NCT number NCT03387813
Other study ID # CIP-10170
Secondary ID
Status Completed
Phase N/A
First received
Last updated
Start date March 15, 2018
Est. completion date May 17, 2023

Study information

Verified date August 2022
Source Abbott Medical Devices
Contact n/a
Is FDA regulated No
Health authority
Study type Interventional

Clinical Trial Summary

The GUIDE-HF IDE clinical trial is intended to demonstrate the effectiveness of the CardioMEMS™ HF System in an expanded patient population including heart failure (HF) patients outside of the present indication, but at risk for future HF events or mortality.


Description:

The GUIDE-HF IDE clinical trial is intended to demonstrate the effectiveness of the CardioMEMS™ HF System in an expanded patient population including HF patients outside of the present indication, but at risk for future HF events or mortality.

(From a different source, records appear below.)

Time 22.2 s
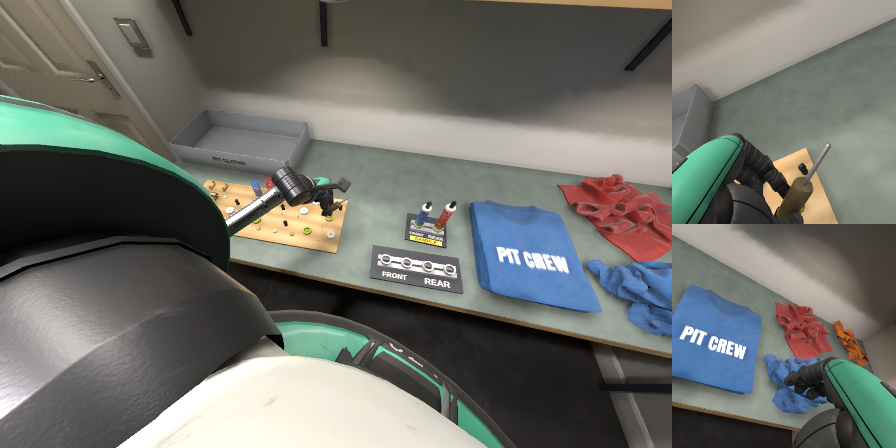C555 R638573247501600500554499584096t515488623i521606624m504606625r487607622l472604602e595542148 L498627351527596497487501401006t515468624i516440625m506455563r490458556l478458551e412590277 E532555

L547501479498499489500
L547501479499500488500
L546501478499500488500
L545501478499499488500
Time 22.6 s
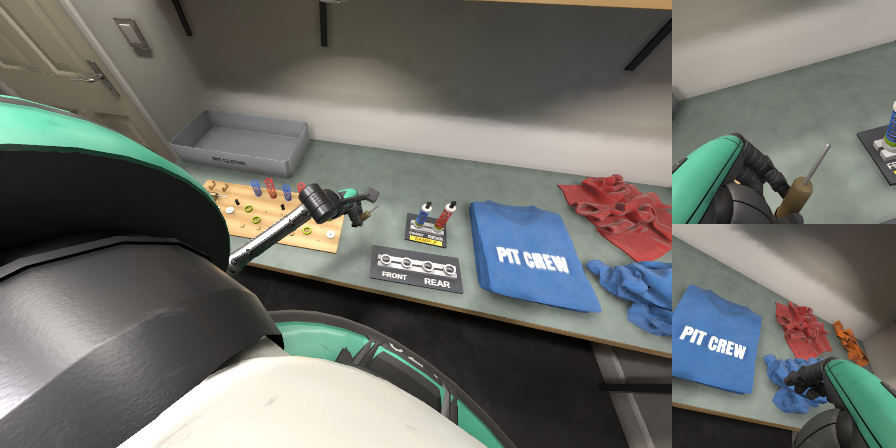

The trial includes patients with New York Heart Association (NYHA) Class II, III, or IV HF who have an elevated N-terminal pro-Brain Natriuretic Peptide (NT-proBNP) (or an elevated Brain Natriuretic Peptide (BNP)) and/or a prior HF hospitalization (HFH). The GUIDE-HF IDE trial will include approximately 3600 subjects at approximately 140 North American sites and consists of two arms: a Randomized Arm and a Single Arm.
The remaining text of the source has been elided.